GUANTANAMO BAY NAVAL BASE, Cuba — A former Maryland resident pleaded guilty Wednesday to helping al-Qaida plot attacks from his native Pakistan, reaching a plea deal with the U.S. government that spares him from a potential life sentence in exchange for helping to convict fellow prisoners at Guantanamo Bay.
Majid Khan, making his first appearance in public since he was swept into secret government confinement in 2003, appeared calm and confident as he was questioned by the judge to make sure he understood the plea deal. His lawyers said that he teared up at times as the case against him was reviewed and that he regrets his actions.
"He is remorseful," said Army Lt. Col. Jon Jackson, his Pentagon-appointed defense lawyer. "He wishes he had never been involved with al-Qaida, ever."
Khan, 32, is the first of what the military calls its "high-value" detainees to plead guilty and his cooperation could provide significant help to the U.S. as it seeks to prosecute Khalid Sheikh Mohammed, the self-proclaimed mastermind of the Sept. 11 attack, and other accused terrorists held at the U.S. base in Cuba. Khan's lawyers have alleged he was tortured while in CIA custody before he was transferred to Guantanamo in September 2006.
He faced up to life in prison if convicted at trial on charges of conspiracy, murder, attempted murder, spying and providing material support for terrorism. Prosecutors said Khan plotted with Mohammed to blow up fuel tanks in the U.S., to assassinate former Pakistani President Gen.
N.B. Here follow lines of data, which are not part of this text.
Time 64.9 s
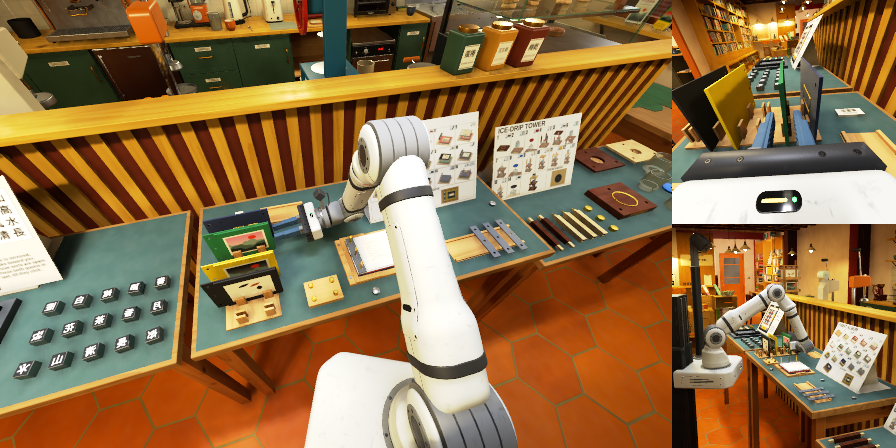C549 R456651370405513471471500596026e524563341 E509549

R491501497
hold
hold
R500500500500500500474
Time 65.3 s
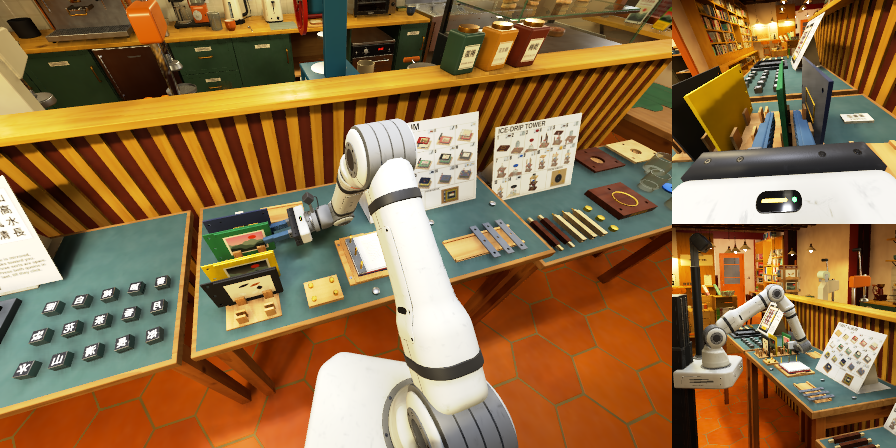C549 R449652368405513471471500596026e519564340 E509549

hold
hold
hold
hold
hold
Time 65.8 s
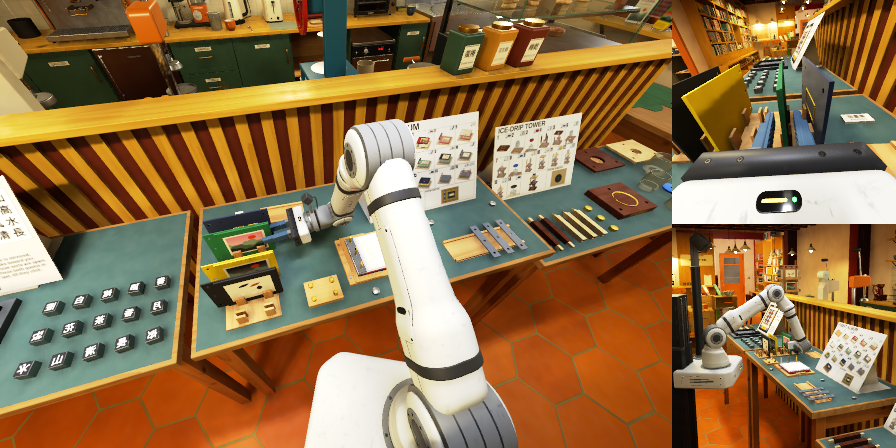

Pervez Musharraf and to provide other assistance to al-Qaida.
Under his plea agreement, the Convening Authority, the Pentagon legal official who oversees the Guantanamo tribunals, has agreed not to approve a sentence that exceeds 19 years as long as Khan fully cooperates with authorities. If prosecutors determine he has not fully cooperated, the sentence is capped at 25 years.
His sentencing has been postponed for four years, to give him time to cooperate, and he would get credit for time served until his sentencing but not for the nine years he already spent in custody.
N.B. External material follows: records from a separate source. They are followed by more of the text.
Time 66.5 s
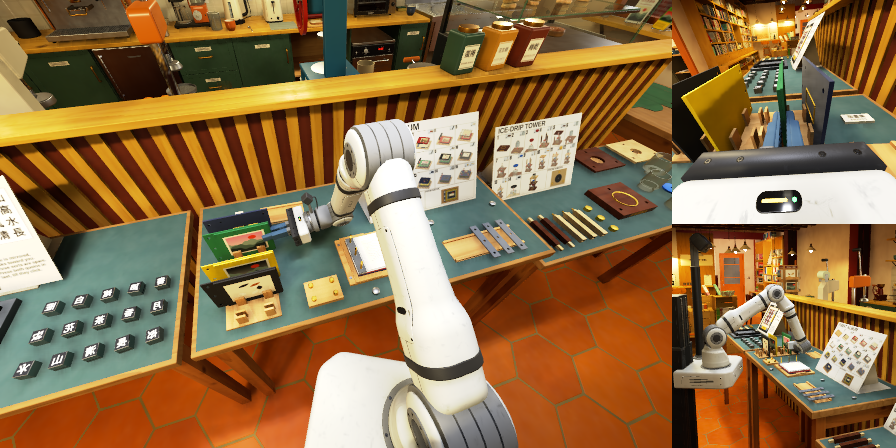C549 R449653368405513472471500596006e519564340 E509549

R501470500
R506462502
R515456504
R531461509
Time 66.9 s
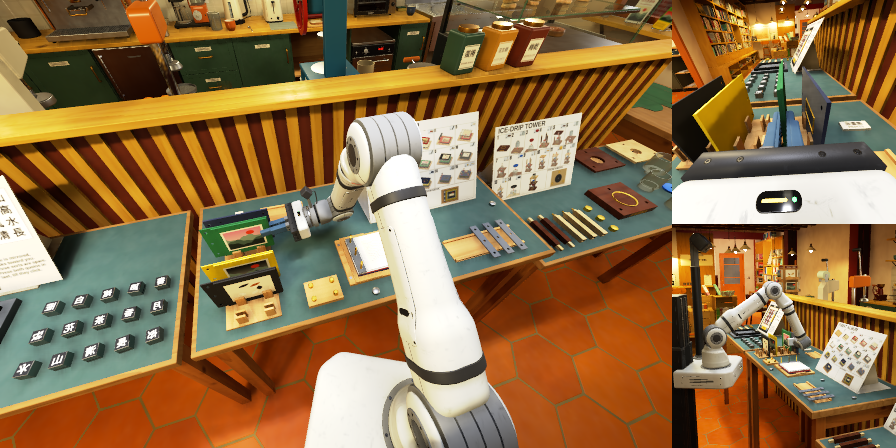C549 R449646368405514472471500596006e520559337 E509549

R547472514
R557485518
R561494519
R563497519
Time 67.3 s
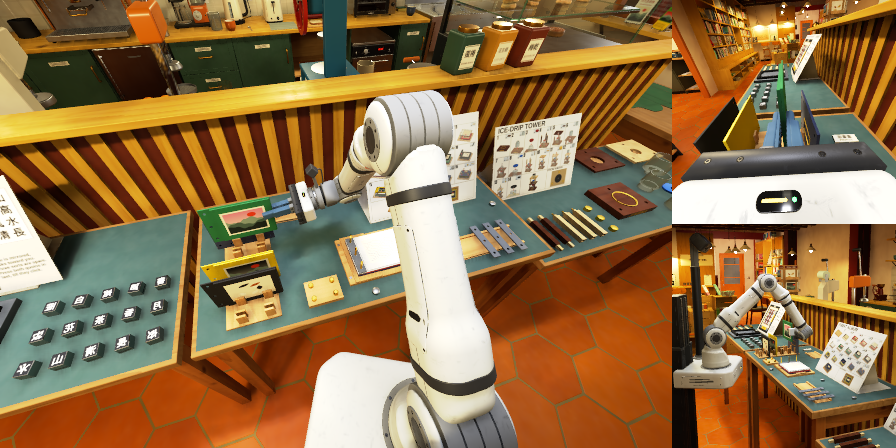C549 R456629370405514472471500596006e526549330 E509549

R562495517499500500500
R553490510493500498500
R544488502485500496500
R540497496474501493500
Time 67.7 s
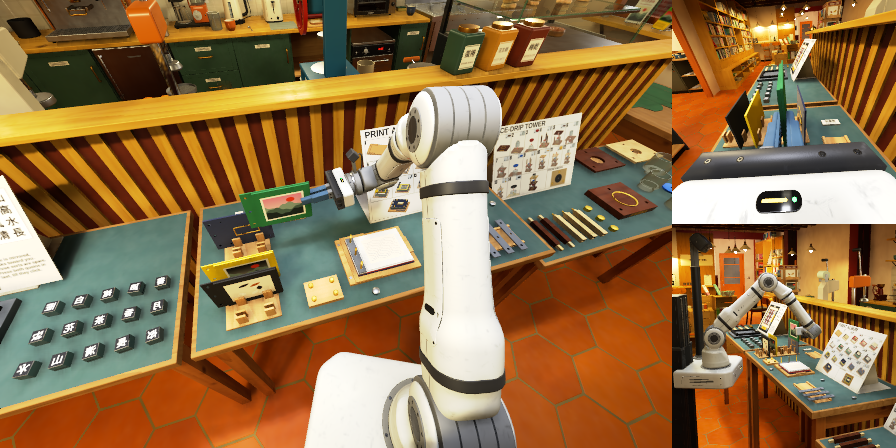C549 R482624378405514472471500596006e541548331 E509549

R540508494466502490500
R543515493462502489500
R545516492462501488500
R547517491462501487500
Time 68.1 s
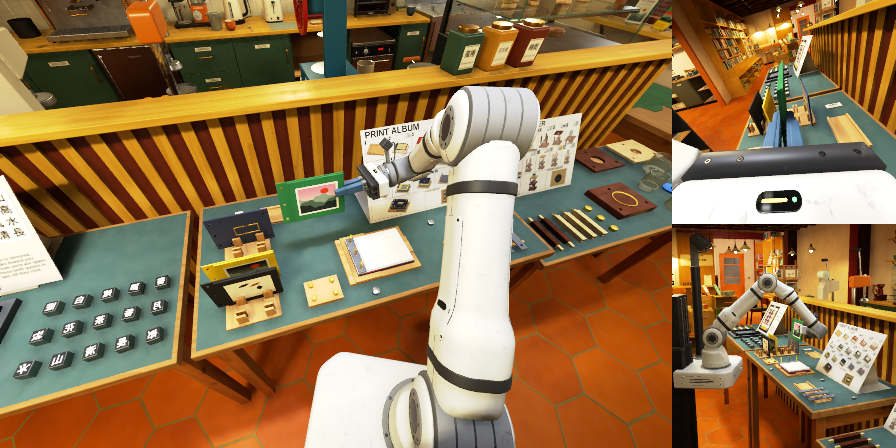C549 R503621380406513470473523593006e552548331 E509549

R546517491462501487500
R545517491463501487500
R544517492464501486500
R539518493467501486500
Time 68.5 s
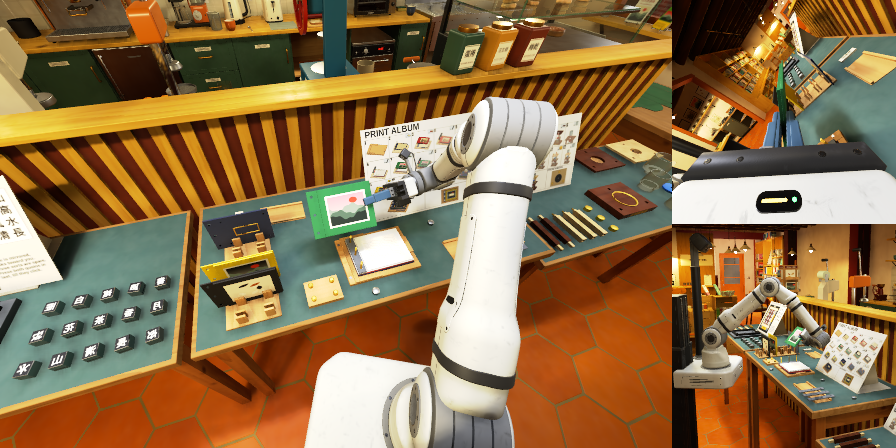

The judge, Army Col. James Pohl, told him there was nothing in the agreement that specifically prevents the U.S. from continuing to detain him after he completes his sentence, though there are no indications that would happen.
"I am making a leap of faith here, sir," Khan said. "That's all I can do."
Army Brig. Gen. Mark Martins, the chief prosecutor, said the sentence is appropriate since Khan was not a terrorist mastermind or leader and has shown remorse.
"When you put this into context, I think you see a very credible result that fits, that is justice, and that is an appropriate holding of accountability," Martins said.
Khan is the seventh Guantanamo prisoner to be convicted of war crimes, the fifth by plea deal. The U.S. now holds 171 men at the base and officials have said about 35 could be prosecuted for war crimes.
Andrea Prasow, a Human Rights Watch lawyer who was at Wednesday's hearing as an observer, said Khan's plea bargain is a victory for the government, which gets a conviction without having to address allegations that he was tortured. She expects similar deals to come.
"There is a stronger incentive to plea bargain in Guantanamo if you have no idea how long you will be held or if you will ever be released or if you will ever get a fair trial," Prasow said.
Khan moved to the U.S. with his family in 1996 and was granted political asylum. He graduated from Owings Mills High School in suburban Baltimore and worked at several office jobs as well as at his family's gas station.
Military prosecutors say he traveled in 2002 to Pakistan, where he was introduced to Mohammed as someone who could help al-Qaida because of his fluent English and familiarity with the U.S. Prosecutors say that at one point, Khan discussed a plot to blow up underground fuel storage tanks in the United States.
Prosecutors say Khan later traveled with his wife, Rabia, to Bangkok, Thailand, where he delivered $50,000 to the Southeast Asian terror group Jemaah Islamiyah, an al-Qaida affiliate, to help fund the Aug. 5, 2003, suicide bombing of the J.W. Marriott hotel in Jakarta, Indonesia. The attack killed 11 people and wounded at least 81.
An American woman who was injured in the attack, Pat Pond, was an observer at the hearing and said she was satisfied with the outcome.
Pond, a resident of Park City, Utah, who was on a business trip for GE at the time of the Jakarta attack, said she was burned and damaged her hand in the blast and contracted HIV from a contaminated needle while being treated for her wounds at a hospital in Singapore.
"I don't feel any anger or any need for vengeance," she said.